Manufacturer: Rogue Fitness
Price: from $65 (4lb ball)
Time: 30 minutes
Stuck for time? Not got a lot of equipment? With this workout you can smash a whole body workout with just one medicine ball. The idea behind this is to give a fun alternative to having to go slog it in the gym for an hour, with this workout you can go anywhere and with a little space give yourself a fat destroying circuit.
You can use any ball for this, as long as it has some weight. Medicine balls ship in a range of weights from very light to rather heavy. If you’re a beginner, you could use a football or similar ball as a starting point.
The only small amount of rest is between exercises as your moving yourself into the different position. After finishing the circuit rest for one minute and then repeat. Repeat the entire circuit 3 – 4 times.
If more resistance is required simply use a heavier med ball or try the moves super slow, that’ll increase the activation time of the muscles and increase the progress you’ll make.
Before you continue, please remember that you need to warm up.
If are are unsure about some of the terms used in this article, it’s worth having a quick read through our Glossary of Terms before you get started with your workout.
Squat and vertical throw. Click for full exercise
Squat and vertical throw
Holding the med ball in both hands, close to your chest, squat down until your legs are parallel to the floor. When rising back up throw the med ball directly above your head, catch it back into your chest and drop back into the squat.
Target: 10 squat & throws (beginner), 15 squat & throws (intermediate), 20 squat & throws (advanced)
Romanian Deadlift. Click for full exercise
Stand upright on one leg with the med ball in both hands. Bend standing leg slightly and bend at the hip, straightening other leg out behind, forming a T like shape return to the start and repeat on the other leg, five each side. To make this more challenging move arms overhead.

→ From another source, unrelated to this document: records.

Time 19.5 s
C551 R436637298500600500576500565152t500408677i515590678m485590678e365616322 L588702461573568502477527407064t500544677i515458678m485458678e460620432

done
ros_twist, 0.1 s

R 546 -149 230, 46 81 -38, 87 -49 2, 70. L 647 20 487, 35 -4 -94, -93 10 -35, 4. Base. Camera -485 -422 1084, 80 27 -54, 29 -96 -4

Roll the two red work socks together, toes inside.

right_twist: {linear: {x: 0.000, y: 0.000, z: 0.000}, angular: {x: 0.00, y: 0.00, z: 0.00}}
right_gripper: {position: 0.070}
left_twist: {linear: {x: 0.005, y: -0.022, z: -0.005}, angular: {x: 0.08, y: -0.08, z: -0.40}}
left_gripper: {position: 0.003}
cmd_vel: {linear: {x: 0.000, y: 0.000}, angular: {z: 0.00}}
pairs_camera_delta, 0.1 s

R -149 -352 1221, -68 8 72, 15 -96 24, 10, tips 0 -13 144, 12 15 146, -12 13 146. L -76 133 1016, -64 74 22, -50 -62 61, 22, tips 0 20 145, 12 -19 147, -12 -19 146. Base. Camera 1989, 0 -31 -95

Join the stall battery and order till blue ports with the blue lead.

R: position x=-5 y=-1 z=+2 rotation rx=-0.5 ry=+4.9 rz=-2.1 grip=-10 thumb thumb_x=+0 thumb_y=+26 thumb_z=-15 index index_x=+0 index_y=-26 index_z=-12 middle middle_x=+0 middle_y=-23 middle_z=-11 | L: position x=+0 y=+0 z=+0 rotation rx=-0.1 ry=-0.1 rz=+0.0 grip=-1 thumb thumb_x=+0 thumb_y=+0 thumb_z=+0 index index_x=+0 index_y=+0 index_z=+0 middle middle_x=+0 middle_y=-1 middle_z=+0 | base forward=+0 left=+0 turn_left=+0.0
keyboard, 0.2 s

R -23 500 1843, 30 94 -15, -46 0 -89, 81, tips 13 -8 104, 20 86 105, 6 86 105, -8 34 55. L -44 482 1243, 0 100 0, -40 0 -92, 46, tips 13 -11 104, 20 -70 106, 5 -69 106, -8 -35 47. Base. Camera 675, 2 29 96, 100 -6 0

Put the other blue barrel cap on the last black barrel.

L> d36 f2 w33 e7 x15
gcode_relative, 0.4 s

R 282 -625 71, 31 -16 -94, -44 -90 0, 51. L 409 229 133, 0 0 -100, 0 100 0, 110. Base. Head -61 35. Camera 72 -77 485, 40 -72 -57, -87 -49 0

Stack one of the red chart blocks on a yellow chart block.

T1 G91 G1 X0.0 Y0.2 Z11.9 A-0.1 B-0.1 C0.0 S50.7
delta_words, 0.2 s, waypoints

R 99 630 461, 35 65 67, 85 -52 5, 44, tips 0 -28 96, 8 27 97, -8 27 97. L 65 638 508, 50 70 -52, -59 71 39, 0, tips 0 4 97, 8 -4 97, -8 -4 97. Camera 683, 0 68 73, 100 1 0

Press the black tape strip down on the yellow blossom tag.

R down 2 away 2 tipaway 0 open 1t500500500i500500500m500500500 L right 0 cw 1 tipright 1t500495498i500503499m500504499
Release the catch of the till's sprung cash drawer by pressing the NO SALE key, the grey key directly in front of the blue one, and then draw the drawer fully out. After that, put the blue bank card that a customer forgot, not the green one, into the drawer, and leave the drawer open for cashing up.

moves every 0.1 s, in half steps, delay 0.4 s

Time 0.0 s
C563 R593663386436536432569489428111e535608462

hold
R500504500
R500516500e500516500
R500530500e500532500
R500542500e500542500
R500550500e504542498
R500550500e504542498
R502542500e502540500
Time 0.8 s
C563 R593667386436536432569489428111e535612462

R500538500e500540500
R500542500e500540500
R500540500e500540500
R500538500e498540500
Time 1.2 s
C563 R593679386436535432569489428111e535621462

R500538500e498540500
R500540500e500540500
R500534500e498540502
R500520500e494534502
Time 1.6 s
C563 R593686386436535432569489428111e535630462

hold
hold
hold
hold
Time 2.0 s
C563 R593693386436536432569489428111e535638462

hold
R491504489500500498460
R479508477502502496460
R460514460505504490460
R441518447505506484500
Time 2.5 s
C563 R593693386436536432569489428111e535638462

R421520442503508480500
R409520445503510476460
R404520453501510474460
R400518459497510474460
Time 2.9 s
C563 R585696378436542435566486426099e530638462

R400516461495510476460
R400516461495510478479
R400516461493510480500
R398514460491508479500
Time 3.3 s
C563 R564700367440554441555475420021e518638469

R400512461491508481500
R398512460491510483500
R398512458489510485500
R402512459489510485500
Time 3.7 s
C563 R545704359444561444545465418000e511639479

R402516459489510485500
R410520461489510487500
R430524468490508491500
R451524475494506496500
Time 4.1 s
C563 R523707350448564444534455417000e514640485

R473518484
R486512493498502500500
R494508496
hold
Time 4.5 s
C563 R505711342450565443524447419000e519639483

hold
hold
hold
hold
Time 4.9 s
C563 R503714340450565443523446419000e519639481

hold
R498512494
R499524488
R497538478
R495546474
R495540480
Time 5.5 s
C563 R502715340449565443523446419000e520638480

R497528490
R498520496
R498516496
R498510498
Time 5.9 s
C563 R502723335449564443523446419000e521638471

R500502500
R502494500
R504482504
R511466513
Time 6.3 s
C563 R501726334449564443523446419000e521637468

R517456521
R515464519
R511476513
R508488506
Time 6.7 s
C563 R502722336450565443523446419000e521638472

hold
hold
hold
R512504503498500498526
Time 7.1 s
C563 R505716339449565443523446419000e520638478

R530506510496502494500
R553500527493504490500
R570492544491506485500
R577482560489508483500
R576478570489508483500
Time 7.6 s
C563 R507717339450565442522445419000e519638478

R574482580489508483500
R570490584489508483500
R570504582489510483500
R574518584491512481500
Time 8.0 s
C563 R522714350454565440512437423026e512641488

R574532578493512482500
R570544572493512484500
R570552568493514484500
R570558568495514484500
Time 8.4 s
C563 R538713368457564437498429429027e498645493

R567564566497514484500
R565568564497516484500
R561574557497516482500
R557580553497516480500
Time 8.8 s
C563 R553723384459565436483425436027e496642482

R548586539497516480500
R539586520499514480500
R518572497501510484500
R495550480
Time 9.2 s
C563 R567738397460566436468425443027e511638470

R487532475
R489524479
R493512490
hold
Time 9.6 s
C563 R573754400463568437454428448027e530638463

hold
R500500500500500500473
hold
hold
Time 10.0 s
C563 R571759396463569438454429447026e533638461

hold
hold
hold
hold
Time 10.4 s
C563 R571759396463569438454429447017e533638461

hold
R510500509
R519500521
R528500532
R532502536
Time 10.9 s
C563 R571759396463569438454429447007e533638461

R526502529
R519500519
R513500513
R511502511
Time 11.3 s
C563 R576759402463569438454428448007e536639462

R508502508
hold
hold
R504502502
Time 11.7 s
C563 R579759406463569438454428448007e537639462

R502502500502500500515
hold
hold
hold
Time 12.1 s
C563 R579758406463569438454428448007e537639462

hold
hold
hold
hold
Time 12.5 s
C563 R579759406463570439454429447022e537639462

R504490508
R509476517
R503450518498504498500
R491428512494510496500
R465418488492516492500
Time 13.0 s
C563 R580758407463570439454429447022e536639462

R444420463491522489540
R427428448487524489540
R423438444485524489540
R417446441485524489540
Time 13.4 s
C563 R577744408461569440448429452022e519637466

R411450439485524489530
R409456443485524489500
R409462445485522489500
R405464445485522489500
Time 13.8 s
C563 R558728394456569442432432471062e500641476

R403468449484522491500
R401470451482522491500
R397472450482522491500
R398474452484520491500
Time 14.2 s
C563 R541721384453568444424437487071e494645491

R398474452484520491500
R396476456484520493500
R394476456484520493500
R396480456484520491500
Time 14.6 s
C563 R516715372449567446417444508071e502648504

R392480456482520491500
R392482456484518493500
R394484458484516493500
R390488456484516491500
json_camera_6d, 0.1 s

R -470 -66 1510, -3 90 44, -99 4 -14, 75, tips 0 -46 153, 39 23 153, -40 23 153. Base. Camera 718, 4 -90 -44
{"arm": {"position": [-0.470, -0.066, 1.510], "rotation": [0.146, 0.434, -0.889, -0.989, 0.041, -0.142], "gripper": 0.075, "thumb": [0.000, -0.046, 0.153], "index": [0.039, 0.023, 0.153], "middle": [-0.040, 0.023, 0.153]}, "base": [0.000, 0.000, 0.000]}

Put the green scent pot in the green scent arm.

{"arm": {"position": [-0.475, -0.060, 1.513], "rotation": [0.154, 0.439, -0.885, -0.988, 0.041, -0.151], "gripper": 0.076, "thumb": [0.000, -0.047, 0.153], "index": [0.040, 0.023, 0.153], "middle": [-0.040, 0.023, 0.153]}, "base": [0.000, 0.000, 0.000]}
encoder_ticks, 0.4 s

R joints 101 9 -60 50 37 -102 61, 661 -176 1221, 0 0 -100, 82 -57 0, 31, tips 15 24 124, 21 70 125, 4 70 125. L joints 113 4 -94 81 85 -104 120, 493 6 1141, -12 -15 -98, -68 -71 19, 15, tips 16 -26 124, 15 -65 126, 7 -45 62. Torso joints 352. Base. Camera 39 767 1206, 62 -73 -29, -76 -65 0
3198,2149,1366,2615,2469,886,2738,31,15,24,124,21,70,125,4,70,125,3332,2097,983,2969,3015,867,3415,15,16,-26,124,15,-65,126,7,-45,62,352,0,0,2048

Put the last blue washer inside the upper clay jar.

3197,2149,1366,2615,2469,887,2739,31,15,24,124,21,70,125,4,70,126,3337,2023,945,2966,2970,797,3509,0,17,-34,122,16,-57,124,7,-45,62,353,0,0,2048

Target: 5 deadlifts (beginner), 10 deadlifts (intermediate), 15 deadlifts (advanced)
V Sits. Click for full exercise.
Lying flat on your back, hold the med ball in both hands above your head. Contract abs to meet feet with hands in mid-air to make a V shape. Lower back down to the floor with control, try not to rest at the bottom, keeping in tension at all times.
Target: 5 v-sits (beginner), 10 v-sits (intermediate), 15 v-sits (advanced)
Pistol Squat. Click for full exercise
Stand upright with one leg on the floor, keeping med ball into chest. Bend standing leg into squat position, keeping other leg straight and off the floor. Go as low as possible before standing back upright. Complete 5 for each leg.
Target: 5 pistol squats per leg (beginner), 10 pistol squats per leg (intermediate), 15 pistol squats per leg (advanced)
Wall Throw and Squat. Click for full exercise
Wall Throw and Squat
This starts on your knees with the med ball close into your chest, facing a wall. Throw the ball against the wall and catch it, and drop in to a squat and repeat as you squat back up.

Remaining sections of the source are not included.